File reports with Chainabuse and the relevant authority. Chainabuse is read by exchange compliance teams. US: IC3. UK: Action Fraud. EU: national cybercrime units.
Post the attacker address publicly. Tag on Etherscan, submit to SlowMist, GoPlus, ScamSniffer. The faster the address is tagged, the harder cash-out becomes.
Accept the emotional reality. Telegram "recovery experts" who DM you after a loss are either the original attacker or a follow-on scammer. Block and move on.

How browser-layer defense fits into this

Address poisoning is an on-chain attack: the malicious address arrives via a blockchain transaction, not a phishing page. Browser extensions cannot block the zero-value transfer that delivers the poison. But the human-factors layers around address poisoning - the fake exchange-deposit page, the fake "support" chat that walks the user through copying an address from history, the malicious dApp that swaps destination addresses mid-transaction, the fake-wallet browser extension that rewrites clipboard contents - are all browser-layer attacks. SafeBrowz catches those before the page renders, and blocks the install pages for fake wallet software as part of its 550+ brand impersonation database. Install SafeBrowz free as a second line of defense.

Frequently asked questions

Can I get my money back if I sent to a poisoned address?

Almost never. Crypto transactions are final on confirmation. No chargeback exists. The only realistic recovery paths are a very large public loss where the attacker returns funds to avoid prosecution, funds traced to a centralized exchange where you reached compliance fast enough for a freeze, or a years-long civil case after attribution. Plan for zero recovery and act fast on the small chance.

How is address poisoning different from a Permit2 signature attack?

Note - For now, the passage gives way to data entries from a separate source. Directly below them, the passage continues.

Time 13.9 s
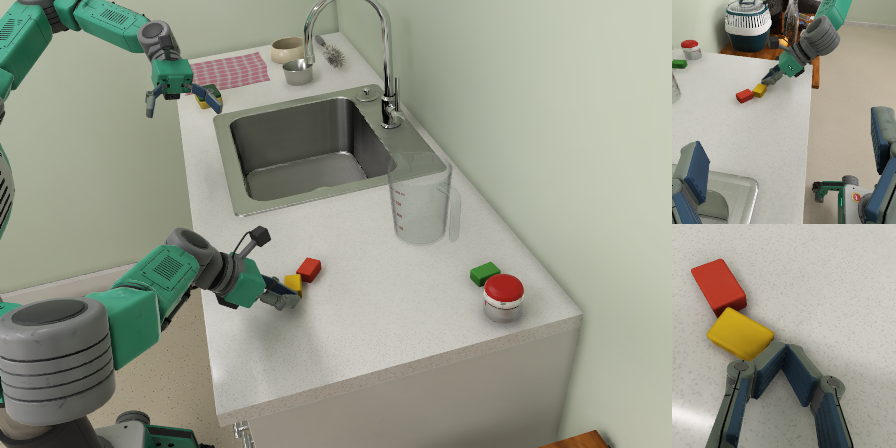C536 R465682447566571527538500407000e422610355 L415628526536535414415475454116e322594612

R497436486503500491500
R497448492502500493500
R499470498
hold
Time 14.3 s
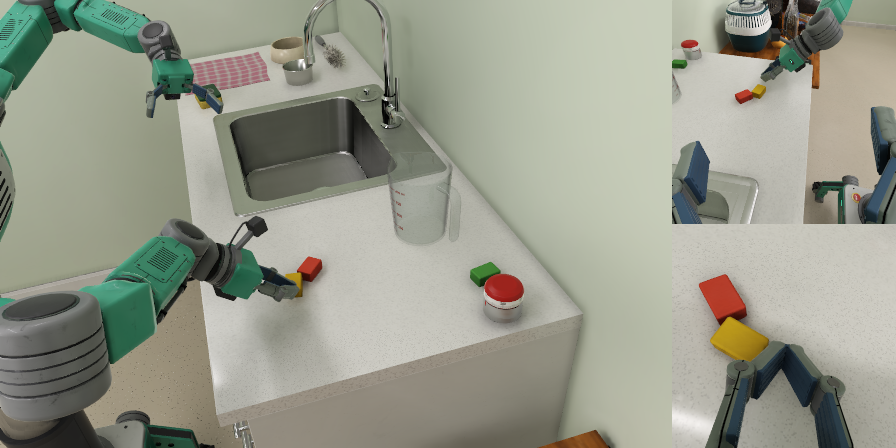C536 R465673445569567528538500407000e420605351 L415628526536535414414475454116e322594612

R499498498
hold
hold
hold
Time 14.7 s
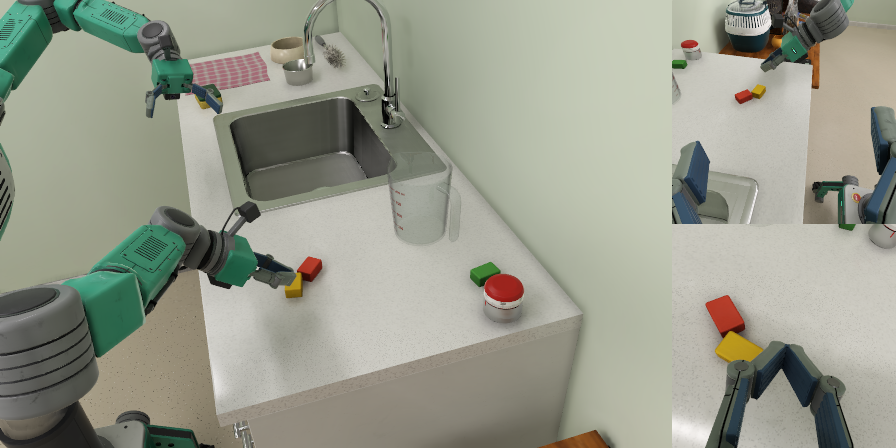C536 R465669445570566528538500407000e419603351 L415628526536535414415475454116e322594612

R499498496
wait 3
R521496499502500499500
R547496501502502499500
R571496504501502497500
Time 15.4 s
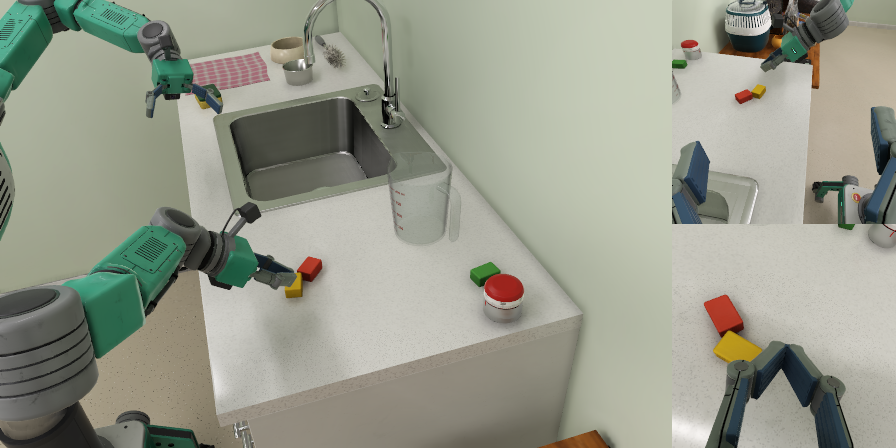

Permit2 attacks need you to sign a malicious signature on a phishing page. Address poisoning needs nothing - no signature, no phishing page, no contact with the attacker. They only send a zero-value transfer to your wallet, which costs them gas but no permission from you.

Why do wallets allow zero-value transfers in the first place?

Zero-value ERC-20 transfers are valid by the standard and many legitimate dApps use them for state changes, events, and contract testing. Banning them at protocol level would break too many integrations. The fix has to happen at the wallet UI layer and at the user behavior layer.

Does using ENS or Solana name service prevent address poisoning?

It helps but does not eliminate the risk. An ENS name is harder to lookalike-spoof than a 42-character hex address, but copying an ENS name from a transaction history could still capture an attacker-registered name. The defense is still: verify on hardware wallet, send from contact book, never from history.

I see two addresses with the same first and last characters. Which is real?

Open both in a block explorer. The real one has your actual prior transactions. The poisoned one has a single zero-value transfer or a single tiny unknown-token transfer, possibly plus similar transfers to other victims. Never send to either until you re-verify with your counterparty out-of-band.

Are hardware wallets immune to address poisoning?

Hardware wallets do not stop the attacker from putting a lookalike in your transaction history, but they stop the consequences if you compare the full destination address on the device screen against the address your counterparty actually gave you. The mistake is glancing at the device screen and accepting the truncated prefix-and-suffix view. Read every character on the device, every time.